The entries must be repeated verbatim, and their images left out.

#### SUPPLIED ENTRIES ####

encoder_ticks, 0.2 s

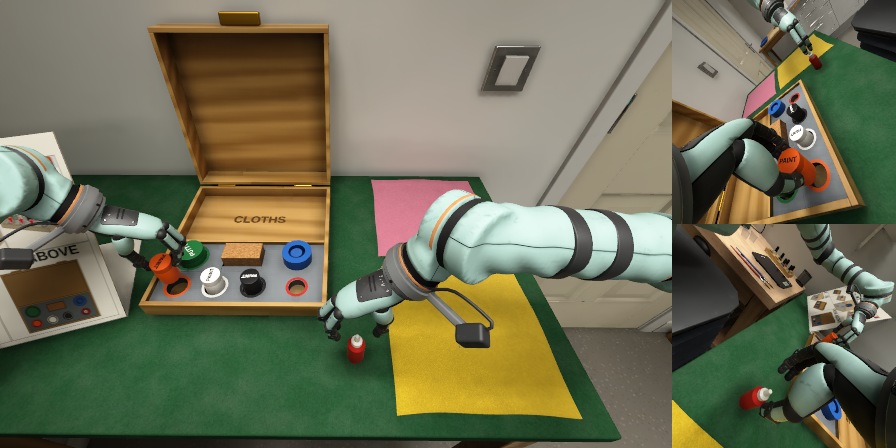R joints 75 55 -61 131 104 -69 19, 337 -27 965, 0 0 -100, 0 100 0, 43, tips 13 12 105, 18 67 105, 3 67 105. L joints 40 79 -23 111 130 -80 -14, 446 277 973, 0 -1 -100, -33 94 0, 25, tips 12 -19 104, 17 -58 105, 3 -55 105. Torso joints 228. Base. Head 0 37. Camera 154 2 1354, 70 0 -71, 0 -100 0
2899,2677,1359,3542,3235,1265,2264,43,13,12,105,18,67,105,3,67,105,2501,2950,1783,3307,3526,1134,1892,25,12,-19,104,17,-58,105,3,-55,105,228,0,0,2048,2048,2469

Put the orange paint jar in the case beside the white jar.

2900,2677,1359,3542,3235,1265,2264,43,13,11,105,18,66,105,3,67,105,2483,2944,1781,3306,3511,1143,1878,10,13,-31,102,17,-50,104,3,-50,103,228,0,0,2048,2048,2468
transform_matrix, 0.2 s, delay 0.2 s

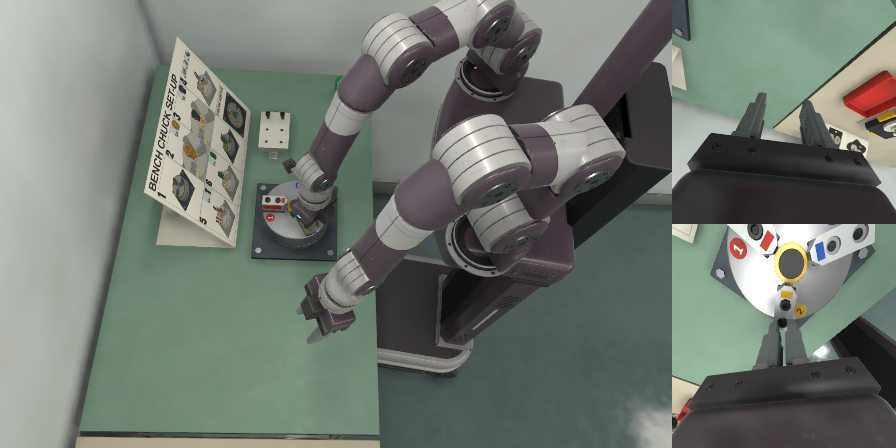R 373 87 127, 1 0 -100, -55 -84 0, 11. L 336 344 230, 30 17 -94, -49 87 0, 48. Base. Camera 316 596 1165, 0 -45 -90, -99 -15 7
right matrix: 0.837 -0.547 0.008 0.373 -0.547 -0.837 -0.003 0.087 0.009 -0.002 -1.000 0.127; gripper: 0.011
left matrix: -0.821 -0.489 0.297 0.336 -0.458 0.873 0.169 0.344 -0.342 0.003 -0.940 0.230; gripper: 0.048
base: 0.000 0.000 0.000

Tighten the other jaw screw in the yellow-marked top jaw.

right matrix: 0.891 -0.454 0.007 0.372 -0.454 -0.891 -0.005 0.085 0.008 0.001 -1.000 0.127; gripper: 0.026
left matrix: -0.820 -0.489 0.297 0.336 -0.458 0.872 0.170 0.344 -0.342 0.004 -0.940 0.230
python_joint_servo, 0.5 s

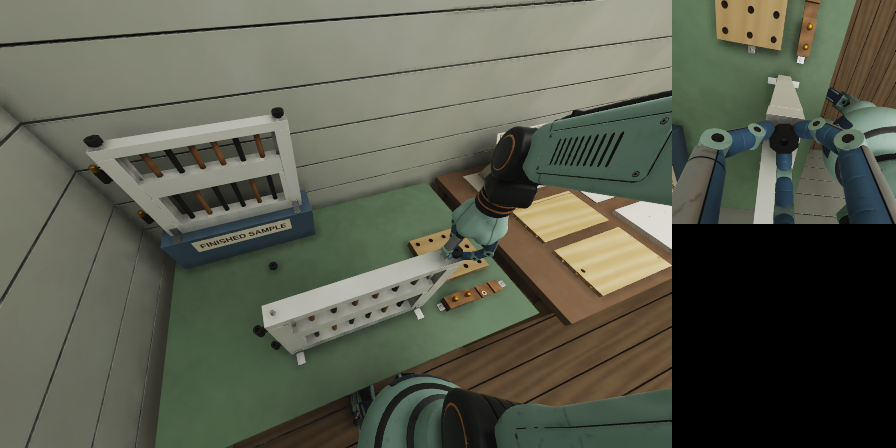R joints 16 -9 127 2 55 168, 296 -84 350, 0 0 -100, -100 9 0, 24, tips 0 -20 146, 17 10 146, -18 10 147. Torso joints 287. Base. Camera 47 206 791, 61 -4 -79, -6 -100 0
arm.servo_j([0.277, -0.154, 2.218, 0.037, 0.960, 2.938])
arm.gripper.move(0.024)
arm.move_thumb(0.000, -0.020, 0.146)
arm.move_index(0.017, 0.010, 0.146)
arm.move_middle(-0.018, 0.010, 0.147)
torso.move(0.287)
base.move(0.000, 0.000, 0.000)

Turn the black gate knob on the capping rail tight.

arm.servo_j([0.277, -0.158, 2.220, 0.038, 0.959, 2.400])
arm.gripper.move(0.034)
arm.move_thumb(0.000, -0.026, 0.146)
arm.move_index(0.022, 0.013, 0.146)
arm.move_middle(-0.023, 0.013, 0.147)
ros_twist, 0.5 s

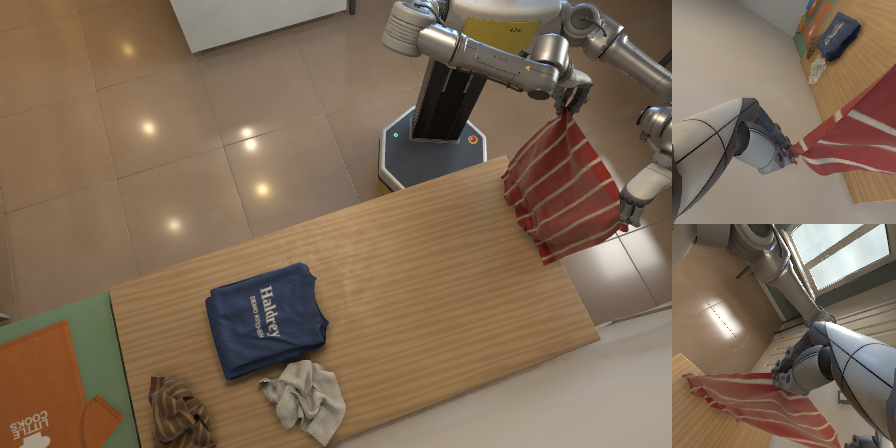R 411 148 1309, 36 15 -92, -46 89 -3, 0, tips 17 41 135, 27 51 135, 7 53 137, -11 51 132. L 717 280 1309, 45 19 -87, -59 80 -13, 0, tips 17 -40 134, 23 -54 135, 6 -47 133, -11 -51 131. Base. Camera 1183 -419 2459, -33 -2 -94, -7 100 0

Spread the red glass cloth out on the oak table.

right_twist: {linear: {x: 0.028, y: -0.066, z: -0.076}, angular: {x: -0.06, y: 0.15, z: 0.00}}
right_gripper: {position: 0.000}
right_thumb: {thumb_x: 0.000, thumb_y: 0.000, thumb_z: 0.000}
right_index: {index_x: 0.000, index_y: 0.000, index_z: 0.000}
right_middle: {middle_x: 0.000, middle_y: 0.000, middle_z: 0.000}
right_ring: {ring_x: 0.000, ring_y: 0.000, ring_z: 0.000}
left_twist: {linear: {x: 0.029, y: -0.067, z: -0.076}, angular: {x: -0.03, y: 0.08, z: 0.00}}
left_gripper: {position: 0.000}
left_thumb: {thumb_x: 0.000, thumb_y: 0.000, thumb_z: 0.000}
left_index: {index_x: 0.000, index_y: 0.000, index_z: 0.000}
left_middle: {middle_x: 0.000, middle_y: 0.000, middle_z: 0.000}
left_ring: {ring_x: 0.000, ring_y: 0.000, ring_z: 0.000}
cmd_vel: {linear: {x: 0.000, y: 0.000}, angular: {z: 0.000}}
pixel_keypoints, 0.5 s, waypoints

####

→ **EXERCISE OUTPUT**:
encoder_ticks, 0.2 s

R joints 75 55 -61 131 104 -69 19, 337 -27 965, 0 0 -100, 0 100 0, 43, tips 13 12 105, 18 67 105, 3 67 105. L joints 40 79 -23 111 130 -80 -14, 446 277 973, 0 -1 -100, -33 94 0, 25, tips 12 -19 104, 17 -58 105, 3 -55 105. Torso joints 228. Base. Head 0 37. Camera 154 2 1354, 70 0 -71, 0 -100 0
2899,2677,1359,3542,3235,1265,2264,43,13,12,105,18,67,105,3,67,105,2501,2950,1783,3307,3526,1134,1892,25,12,-19,104,17,-58,105,3,-55,105,228,0,0,2048,2048,2469

Put the orange paint jar in the case beside the white jar.

2900,2677,1359,3542,3235,1265,2264,43,13,11,105,18,66,105,3,67,105,2483,2944,1781,3306,3511,1143,1878,10,13,-31,102,17,-50,104,3,-50,103,228,0,0,2048,2048,2468
transform_matrix, 0.2 s, delay 0.2 s

R 373 87 127, 1 0 -100, -55 -84 0, 11. L 336 344 230, 30 17 -94, -49 87 0, 48. Base. Camera 316 596 1165, 0 -45 -90, -99 -15 7
right matrix: 0.837 -0.547 0.008 0.373 -0.547 -0.837 -0.003 0.087 0.009 -0.002 -1.000 0.127; gripper: 0.011
left matrix: -0.821 -0.489 0.297 0.336 -0.458 0.873 0.169 0.344 -0.342 0.003 -0.940 0.230; gripper: 0.048
base: 0.000 0.000 0.000

Tighten the other jaw screw in the yellow-marked top jaw.

right matrix: 0.891 -0.454 0.007 0.372 -0.454 -0.891 -0.005 0.085 0.008 0.001 -1.000 0.127; gripper: 0.026
left matrix: -0.820 -0.489 0.297 0.336 -0.458 0.872 0.170 0.344 -0.342 0.004 -0.940 0.230
python_joint_servo, 0.5 s

R joints 16 -9 127 2 55 168, 296 -84 350, 0 0 -100, -100 9 0, 24, tips 0 -20 146, 17 10 146, -18 10 147. Torso joints 287. Base. Camera 47 206 791, 61 -4 -79, -6 -100 0
arm.servo_j([0.277, -0.154, 2.218, 0.037, 0.960, 2.938])
arm.gripper.move(0.024)
arm.move_thumb(0.000, -0.020, 0.146)
arm.move_index(0.017, 0.010, 0.146)
arm.move_middle(-0.018, 0.010, 0.147)
torso.move(0.287)
base.move(0.000, 0.000, 0.000)

Turn the black gate knob on the capping rail tight.

arm.servo_j([0.277, -0.158, 2.220, 0.038, 0.959, 2.400])
arm.gripper.move(0.034)
arm.move_thumb(0.000, -0.026, 0.146)
arm.move_index(0.022, 0.013, 0.146)
arm.move_middle(-0.023, 0.013, 0.147)
ros_twist, 0.5 s

R 411 148 1309, 36 15 -92, -46 89 -3, 0, tips 17 41 135, 27 51 135, 7 53 137, -11 51 132. L 717 280 1309, 45 19 -87, -59 80 -13, 0, tips 17 -40 134, 23 -54 135, 6 -47 133, -11 -51 131. Base. Camera 1183 -419 2459, -33 -2 -94, -7 100 0

Spread the red glass cloth out on the oak table.

right_twist: {linear: {x: 0.028, y: -0.066, z: -0.076}, angular: {x: -0.06, y: 0.15, z: 0.00}}
right_gripper: {position: 0.000}
right_thumb: {thumb_x: 0.000, thumb_y: 0.000, thumb_z: 0.000}
right_index: {index_x: 0.000, index_y: 0.000, index_z: 0.000}
right_middle: {middle_x: 0.000, middle_y: 0.000, middle_z: 0.000}
right_ring: {ring_x: 0.000, ring_y: 0.000, ring_z: 0.000}
left_twist: {linear: {x: 0.029, y: -0.067, z: -0.076}, angular: {x: -0.03, y: 0.08, z: 0.00}}
left_gripper: {position: 0.000}
left_thumb: {thumb_x: 0.000, thumb_y: 0.000, thumb_z: 0.000}
left_index: {index_x: 0.000, index_y: 0.000, index_z: 0.000}
left_middle: {middle_x: 0.000, middle_y: 0.000, middle_z: 0.000}
left_ring: {ring_x: 0.000, ring_y: 0.000, ring_z: 0.000}
cmd_vel: {linear: {x: 0.000, y: 0.000}, angular: {z: 0.000}}
pixel_keypoints, 0.5 s, waypoints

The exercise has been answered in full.